Resulta muy interesante constatar que este programa fue elaborado sin contemplar las opiniones de los representantes de las provincias, quienes hicieron llegar a las autoridades de Santiago diversas contrapropuestas donde subrayaban la necesidad de orientar los contenidos de la enseñanza secundaria hacia los «estudios útiles». Mientras Concepción y Talca propusieron materias vinculadas con la agricultura, y La Serena demandaba contenidos relacionados con la minería, Valparaíso enfatizaba los estudios comerciales. Sin embargo, estas posturas no fueron acogidas, pues se consideró que iban en contra de la idea de que todos los habitantes del país debían tener una educación común y uniforme. Esta ideología centralista marcaría, como sabemos, no sólo a la educación, sino también a la gran mayoría de las iniciativas impulsadas por el Estado hasta nuestros días.

En forma muy clara y a través de detalladas y contundentes evidencias, esta investigación nos entrega un completo panorama de los distintos avances y dificultades que se fueron suscitando en la aplicación del Plan de Estudios Humanista. Entre los primeros, cabe señalar la organización del sistema de liceos en todas las ciudades importantes del país (hacia 1879 ya funcionaban 27); la confección de los textos de enseñanza, que permitió que hacia 1860 cada una de las materias impartidas, al menos en el Instituto Nacional, contara con su respectivo texto, y el sostenido apoyo presupuestario que el Estado le otorgó al plan. Esta última afirmación es para el autor un aspecto altamente rescatable, pues a lo largo de nuestra historia se han visto muchos discursos que no obstante subrayar la importancia de la educación, en la práctica no han destinado los correspondientes recursos financieros.

Entre las diversas dificultades que afectaron el desarrollo del plan, además de los relacionados con la escasez de bibliotecas y laboratorios, encontramos los concernientes al profesorado.
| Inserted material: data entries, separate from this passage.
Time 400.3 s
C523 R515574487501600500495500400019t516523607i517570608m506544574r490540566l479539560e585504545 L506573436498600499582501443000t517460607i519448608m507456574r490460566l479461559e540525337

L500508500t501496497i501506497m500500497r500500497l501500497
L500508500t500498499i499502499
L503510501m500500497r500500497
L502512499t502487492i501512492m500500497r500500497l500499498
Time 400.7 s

A ellos se les exigió enseñar todas las materias, lo que dificultó enormemente el reclutamiento de maestros idóneos. Este sistema fue modificado en 1863 para lograr una mayor especialización entre los profesores y para evitar que tuvieran que impartir materias tan distintas como latín y matemática. En cuanto al siempre complejo tema de las remuneraciones, según las fuentes citadas éstas alcanzaban para satisfacer las necesidades básicas y cualquier incremento que pudiera lograr un maestro en este plano dependía de los «otros trabajos», desarrollados privadamente.

La obra de Nicolás Cruz concluye con un equilibrado balance de la aplicación del plan, donde destaca que más allá de las dificultades de funcionamiento que éste exhibió, los principales cuestionamientos que llevaron a su paulatina reforma, durante la década de 1870, obedecieron a que el énfasis puesto en la enseñanza del latín chocó directamente con los ideales de modernización sustentados por la elite liberal chilena, que optó por privilegiar los idiomas modernos y la matemática.
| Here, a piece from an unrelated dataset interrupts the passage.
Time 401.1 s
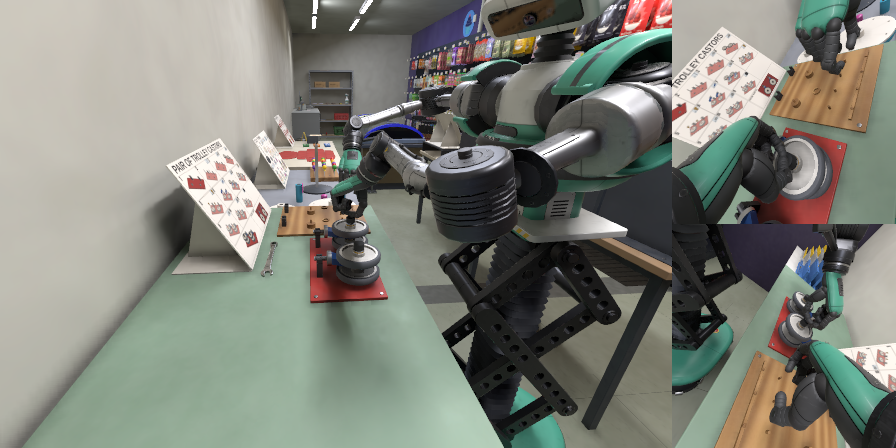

En suma, uno de los aportes fundamentales y más novedosos de esta obra radica en las concluyentes evidencias que entrega acerca del carácter centralista de la propuesta educativa de la elite, que tanto en el momento de la elaboración del plan como durante su aplicación y posterior reforma, desoyó las voces de las provincias, que demandaban una educación más acorde a sus respectivas realidades locales. Este aspecto sirve no sólo para entender la historia educacional del siglo XIX, sino también para comprender algunos de los principales problemas que afectan a nuestro sistema educacional en la actualidad.

Patricio Bernedo
Facultades de Comunicaciones y de Historia, Geografía y Ciencia Política

Revista Universitaria, Nº 81, septiembre/noviembre, 2003.